In order to assess how these sdAbs are modeled in the context of a larger, more realistic complex on the virus surface, we produced models against E1/E2 as well as against E1/E2/E3 (Figure S8). Here, when a18 and a155 were compared to the V2B3 positive control (known to both bind and neutralize VEEV TC-83), we see relatively minor differences in predicted epitope. However, a larger difference is apparent when compared to the negative control, V3G9. Here, when modeled with E1/E2, V3G9 binds where E3 normally sits in the complex—specifically, at a hydrophobic patch—and only makes contacts with E2. In contrast, V2B3, a18, and a155 each bind at a similar location and interact with both E1 and E2. As V3G9 is known to not bind, this could be viewed as a known mechanism for false positives in AlphaFold2-multimer and AF3, where weak binders are modeled at surface-exposed hydrophobic sites and result in incorrect epitope predictions [32]. When relating the interaction sites of these sdAbs in AlphaFold predictions in complex with E1/E2/E3 to those residues identified by Kafai et al. as critical for neutralizing in anti-VEEV mAbs, we see that, while V2B3, a18, and a155 each have one residue included in the critical position list (either K222 or Q225), V3G9 has no overlap with the critical position list [7] (Figure S9 and Supplementary Materials for models). It is, however, unclear whether these predictions are correct without extensive experiments, including cryo-EM or crystallography. If the predictions are taken at face value, binding at K222 or Q225 may act to inhibit either attachment or egress [7].

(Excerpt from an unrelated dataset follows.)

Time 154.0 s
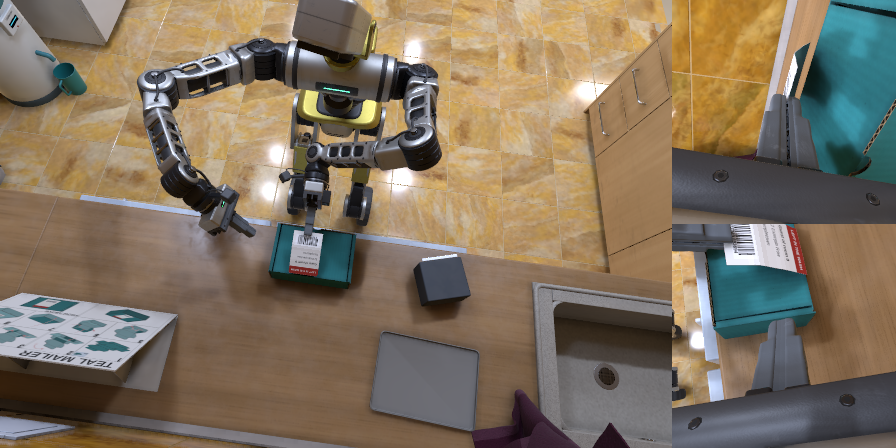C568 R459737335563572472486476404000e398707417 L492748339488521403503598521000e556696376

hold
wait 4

While this study was in its final phases, AlphaFold3 and open source AlphaFold3 clones like Boltz-1 were released [34]. AlphaFold3 in particular suggests an increased accuracy of ~60% for antibody–antigen interactions, compared to the 30% for AlphaFold2-multimer, suggesting that the success of this and similar studies could be improved by utilizing new and more accurate models. Similarly, in the time since this study was in progress, more promising generative AI models for sequence generation have been released, including ESM3 [35]. In addition, several impressive models for predicting and/or improving the solubility of proteins, such as MPNN_sol, have been released [36]. The latter may be of particular importance, as two out of the eight designed sdAbs in this study (a29 and a46) were found unproduceable due to their lack of solubility or high aggregation. In future work, we will apply or incorporate these newer models and methods into the nanobody design pipeline.

4. Conclusions

As there has been documented emergence of resistance to mAbs and antivirals quickly after the release of the product with many other viruses, including HIV-1, HCV, and, most recently, SARS-CoV-2 [37], the rapid design of novel neutralizing antibody therapeutics is essential to maintain a functioning arsenal against pathogens. While immunization-based methods will likely continue to produce superior products relative to generative AI-based techniques in the short term, due to the need for their rapid design for existing and emerging pathogens and other targets, given sufficient data, we believe protein language models and other competing generative models hold a good deal of promise and may be valuable tools for sdAb development in the future.